Nonetheless, if there is a more elegant way of keeping the exact kerning from the original V, I'd be interested to hear about it.

• Can you use \forall, which is already an upside-down A? – Arun Debray Dec 5 '15 at 8:10
• It's similar, but it doesn't have serifs and isn't ever placed in italics, so it doesn't come out looking much like a crossed-out V. Also, what if I wanted to write "for all volumes V" in math? :p – user1476176 Dec 5 '15 at 8:13
• fair enough. I had a very similar issue when I needed to TeX an ∃xt operator, and \exists didn't work so well, but I didn't address its kerning. – Arun Debray Dec 5 '15 at 8:26
• You're using text stuff for maths. I'm not very good with this, but there are distinct commands for use in maths. Kerning in the ordinary text sense isn't used in maths mode, that I know of. You should define this properly as a maths symbol so that you benefit from the automatic adjustments made to spacing etc. – cfr Dec 6 '15 at 1:56
• Unfortunately, a \phantom can never be the nucleus of a math atom (it yields a different type of node, a “four-way choice”), so it cannot carry a subscript. – GuM Sep 29 '17 at 9:57

You can use an ordinary math-mode V and \put a horizontal line where you need it. It won't scale, but it's easily adjustable.

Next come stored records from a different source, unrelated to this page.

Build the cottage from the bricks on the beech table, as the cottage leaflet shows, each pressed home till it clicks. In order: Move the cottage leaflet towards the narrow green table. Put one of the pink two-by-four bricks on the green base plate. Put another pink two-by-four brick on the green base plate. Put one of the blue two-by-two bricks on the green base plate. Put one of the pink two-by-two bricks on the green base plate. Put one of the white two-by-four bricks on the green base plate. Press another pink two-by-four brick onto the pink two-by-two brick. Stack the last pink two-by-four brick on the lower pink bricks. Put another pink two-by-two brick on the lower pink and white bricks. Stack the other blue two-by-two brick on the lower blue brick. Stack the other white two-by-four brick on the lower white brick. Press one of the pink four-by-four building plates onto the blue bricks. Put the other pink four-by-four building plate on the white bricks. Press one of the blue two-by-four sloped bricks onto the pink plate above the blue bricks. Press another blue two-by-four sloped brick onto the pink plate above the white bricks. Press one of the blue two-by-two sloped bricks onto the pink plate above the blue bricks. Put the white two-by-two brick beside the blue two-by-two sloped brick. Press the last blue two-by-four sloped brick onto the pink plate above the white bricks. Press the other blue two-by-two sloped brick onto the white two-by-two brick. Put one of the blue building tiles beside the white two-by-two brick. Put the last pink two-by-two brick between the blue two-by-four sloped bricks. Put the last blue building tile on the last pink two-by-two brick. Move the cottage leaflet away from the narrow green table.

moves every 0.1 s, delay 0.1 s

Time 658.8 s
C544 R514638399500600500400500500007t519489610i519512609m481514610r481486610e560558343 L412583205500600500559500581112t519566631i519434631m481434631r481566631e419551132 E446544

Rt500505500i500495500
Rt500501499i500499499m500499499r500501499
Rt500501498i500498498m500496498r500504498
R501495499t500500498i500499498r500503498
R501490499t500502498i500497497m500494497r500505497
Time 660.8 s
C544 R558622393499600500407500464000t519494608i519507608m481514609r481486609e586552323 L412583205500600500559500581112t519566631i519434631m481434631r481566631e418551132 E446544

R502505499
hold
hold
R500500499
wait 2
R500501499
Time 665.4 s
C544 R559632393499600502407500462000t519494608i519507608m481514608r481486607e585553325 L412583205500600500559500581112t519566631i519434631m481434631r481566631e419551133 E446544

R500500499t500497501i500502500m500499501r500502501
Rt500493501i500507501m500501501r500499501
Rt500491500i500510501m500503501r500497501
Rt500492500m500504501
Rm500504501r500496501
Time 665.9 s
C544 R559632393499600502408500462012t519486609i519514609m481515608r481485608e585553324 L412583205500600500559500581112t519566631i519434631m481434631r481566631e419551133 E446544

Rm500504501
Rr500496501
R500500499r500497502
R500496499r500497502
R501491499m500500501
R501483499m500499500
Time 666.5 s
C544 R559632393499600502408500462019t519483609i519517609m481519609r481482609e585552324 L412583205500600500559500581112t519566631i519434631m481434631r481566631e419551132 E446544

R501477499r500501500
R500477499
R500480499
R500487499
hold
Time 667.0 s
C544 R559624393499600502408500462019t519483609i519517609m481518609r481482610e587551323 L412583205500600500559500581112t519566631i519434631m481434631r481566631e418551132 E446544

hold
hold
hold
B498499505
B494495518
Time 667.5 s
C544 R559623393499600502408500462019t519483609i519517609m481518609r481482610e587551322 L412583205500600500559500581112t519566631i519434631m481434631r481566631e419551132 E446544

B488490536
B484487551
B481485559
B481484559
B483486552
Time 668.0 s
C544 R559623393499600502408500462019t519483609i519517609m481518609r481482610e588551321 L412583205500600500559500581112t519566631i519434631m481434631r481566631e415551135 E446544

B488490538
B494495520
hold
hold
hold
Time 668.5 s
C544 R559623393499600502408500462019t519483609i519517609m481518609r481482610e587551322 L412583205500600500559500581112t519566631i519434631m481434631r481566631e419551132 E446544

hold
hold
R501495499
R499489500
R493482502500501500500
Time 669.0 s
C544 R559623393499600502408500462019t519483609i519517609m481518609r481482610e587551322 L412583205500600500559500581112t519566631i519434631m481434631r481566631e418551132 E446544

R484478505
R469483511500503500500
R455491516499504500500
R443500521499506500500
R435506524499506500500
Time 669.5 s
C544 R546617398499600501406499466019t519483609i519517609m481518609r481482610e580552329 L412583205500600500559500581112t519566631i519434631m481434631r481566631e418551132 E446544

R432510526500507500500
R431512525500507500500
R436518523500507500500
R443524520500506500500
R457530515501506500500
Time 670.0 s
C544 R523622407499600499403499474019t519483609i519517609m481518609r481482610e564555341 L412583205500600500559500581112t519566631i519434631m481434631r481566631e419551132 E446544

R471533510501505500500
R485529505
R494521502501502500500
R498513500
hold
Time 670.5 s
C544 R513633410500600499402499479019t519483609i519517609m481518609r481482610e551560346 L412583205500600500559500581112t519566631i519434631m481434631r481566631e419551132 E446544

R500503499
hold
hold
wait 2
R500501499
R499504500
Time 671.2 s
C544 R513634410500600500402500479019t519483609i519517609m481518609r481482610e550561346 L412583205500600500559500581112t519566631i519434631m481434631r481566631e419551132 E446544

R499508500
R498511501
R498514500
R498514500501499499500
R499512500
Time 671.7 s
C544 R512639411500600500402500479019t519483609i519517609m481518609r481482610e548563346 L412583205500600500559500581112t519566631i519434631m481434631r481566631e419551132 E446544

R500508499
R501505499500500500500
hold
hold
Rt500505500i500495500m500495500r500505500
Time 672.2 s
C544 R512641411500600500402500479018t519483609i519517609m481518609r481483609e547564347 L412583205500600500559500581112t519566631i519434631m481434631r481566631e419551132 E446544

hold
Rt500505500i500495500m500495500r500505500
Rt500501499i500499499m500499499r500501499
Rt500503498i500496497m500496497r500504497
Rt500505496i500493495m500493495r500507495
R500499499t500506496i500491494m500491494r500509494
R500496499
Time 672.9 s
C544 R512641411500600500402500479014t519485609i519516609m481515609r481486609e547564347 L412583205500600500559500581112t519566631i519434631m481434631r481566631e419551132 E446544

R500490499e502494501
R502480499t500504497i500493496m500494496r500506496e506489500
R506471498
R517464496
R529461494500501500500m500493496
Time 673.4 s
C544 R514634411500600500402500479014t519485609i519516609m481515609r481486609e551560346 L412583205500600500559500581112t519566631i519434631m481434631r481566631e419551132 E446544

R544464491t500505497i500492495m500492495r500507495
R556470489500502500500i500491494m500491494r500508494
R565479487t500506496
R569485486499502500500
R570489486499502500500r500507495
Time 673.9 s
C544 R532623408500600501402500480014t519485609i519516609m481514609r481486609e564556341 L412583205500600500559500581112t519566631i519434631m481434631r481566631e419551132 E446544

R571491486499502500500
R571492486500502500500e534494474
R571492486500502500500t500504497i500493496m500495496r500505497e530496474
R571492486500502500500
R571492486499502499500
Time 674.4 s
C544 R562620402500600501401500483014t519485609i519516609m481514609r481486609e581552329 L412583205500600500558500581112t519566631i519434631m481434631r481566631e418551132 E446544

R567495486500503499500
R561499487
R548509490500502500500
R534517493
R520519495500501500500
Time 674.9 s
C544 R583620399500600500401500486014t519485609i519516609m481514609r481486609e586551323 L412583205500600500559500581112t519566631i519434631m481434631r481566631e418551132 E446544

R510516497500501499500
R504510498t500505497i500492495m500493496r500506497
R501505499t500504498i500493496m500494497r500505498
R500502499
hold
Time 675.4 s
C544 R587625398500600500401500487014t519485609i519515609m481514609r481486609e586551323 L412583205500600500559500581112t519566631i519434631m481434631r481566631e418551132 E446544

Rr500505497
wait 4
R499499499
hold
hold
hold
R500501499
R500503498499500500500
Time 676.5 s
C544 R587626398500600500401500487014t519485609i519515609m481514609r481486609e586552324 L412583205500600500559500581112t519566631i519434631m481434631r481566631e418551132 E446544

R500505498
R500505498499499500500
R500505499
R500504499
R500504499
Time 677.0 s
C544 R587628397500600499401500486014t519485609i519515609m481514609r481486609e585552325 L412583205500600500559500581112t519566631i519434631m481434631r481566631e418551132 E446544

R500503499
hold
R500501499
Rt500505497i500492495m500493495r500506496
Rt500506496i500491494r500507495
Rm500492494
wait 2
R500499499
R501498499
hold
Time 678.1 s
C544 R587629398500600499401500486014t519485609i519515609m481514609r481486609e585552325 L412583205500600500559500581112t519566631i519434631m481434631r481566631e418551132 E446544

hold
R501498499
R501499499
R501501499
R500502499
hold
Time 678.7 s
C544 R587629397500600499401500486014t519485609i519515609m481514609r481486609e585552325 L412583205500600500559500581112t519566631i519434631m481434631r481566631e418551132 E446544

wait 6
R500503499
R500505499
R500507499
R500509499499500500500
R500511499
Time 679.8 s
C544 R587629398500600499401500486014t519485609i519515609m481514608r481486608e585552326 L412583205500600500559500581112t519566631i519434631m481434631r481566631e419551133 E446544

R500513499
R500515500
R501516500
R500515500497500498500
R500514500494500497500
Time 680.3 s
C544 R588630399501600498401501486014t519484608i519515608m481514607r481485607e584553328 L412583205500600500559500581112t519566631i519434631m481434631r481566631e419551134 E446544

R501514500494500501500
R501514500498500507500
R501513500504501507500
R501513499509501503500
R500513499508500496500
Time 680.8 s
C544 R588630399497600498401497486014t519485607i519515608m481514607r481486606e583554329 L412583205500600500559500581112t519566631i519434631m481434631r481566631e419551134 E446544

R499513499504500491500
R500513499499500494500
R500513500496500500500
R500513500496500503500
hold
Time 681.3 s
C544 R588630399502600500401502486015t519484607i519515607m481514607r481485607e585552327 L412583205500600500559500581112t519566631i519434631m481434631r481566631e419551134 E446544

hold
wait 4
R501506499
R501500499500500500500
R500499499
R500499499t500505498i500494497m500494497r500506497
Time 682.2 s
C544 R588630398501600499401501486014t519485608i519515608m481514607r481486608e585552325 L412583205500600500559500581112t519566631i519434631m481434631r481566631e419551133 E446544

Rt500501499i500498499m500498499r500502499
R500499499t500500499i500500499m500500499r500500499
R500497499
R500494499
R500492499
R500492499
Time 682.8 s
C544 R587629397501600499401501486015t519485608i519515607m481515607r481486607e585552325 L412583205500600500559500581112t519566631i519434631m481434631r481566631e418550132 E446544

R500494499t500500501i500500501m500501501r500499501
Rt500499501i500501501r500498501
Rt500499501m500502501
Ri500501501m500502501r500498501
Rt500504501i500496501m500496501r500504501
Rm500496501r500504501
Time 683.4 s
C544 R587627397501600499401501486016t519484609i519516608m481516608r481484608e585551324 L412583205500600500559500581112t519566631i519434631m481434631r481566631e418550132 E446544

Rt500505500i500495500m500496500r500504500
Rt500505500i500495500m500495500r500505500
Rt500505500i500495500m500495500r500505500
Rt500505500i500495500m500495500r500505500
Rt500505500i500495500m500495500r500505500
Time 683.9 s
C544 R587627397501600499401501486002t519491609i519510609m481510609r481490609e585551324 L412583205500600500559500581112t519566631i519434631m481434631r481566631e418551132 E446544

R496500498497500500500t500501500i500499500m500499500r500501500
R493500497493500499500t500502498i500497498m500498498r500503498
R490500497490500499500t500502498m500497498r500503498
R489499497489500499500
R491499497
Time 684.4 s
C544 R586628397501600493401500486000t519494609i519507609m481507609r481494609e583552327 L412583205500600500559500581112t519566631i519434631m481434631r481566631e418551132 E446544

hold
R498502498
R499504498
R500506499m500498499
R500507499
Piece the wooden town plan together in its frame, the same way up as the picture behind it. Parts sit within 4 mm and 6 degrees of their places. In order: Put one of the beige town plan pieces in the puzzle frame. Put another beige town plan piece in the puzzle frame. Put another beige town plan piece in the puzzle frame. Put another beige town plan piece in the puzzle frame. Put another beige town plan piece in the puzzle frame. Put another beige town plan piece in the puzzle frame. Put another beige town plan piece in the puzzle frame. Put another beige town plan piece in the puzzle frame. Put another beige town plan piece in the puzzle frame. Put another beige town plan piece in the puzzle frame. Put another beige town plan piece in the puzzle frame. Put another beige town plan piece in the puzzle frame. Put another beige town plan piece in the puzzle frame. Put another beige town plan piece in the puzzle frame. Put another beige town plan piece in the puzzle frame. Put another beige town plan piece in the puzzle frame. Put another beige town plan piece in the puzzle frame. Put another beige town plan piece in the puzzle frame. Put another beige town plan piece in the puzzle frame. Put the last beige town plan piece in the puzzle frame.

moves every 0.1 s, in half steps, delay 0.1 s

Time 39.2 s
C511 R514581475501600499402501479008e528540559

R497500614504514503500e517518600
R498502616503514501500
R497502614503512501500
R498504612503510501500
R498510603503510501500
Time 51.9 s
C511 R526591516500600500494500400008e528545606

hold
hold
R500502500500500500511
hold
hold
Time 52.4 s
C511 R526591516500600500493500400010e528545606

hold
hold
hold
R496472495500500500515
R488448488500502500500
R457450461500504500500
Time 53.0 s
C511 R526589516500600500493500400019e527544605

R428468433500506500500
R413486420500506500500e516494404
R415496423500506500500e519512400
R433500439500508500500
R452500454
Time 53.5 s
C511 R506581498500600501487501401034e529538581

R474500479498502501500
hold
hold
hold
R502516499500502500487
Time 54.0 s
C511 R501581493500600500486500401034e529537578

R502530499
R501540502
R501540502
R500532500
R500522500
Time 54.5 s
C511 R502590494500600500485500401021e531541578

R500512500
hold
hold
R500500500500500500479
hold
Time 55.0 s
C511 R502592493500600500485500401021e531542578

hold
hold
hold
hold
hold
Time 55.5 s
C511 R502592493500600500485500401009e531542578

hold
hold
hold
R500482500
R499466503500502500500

\newcommand{\Vol}{\rotatebox[origin=c]{180}{\ensuremath{A}}}
\newcommand{\volume}{\put(2,4){\line(1,0){3}}V}


However, the desired symbol is not really an upside-down A, but rather a V with a horizontal strike-through as seen here:

So instead of using \ooalign as in the original solution without subscripts, you can use \rlap as in the macro:

\newcommand{\volsym}{\rlap{\kern.08em--}V}


Then $\volsym_n$ will produce the output

This has the additional advantage of providing the correct spacing to the left of the volume element in the Reynolds transport theorem:

Using \ooalign:

Using \rlap:

The \rlap version will scale with size (\tiny, \large, \Huge, etc.), but a separate macro is needed if the volume symbol appears in a subscript. Even \mathchoice won't work since it separates the choices from the subscript and results in the same bad kerning.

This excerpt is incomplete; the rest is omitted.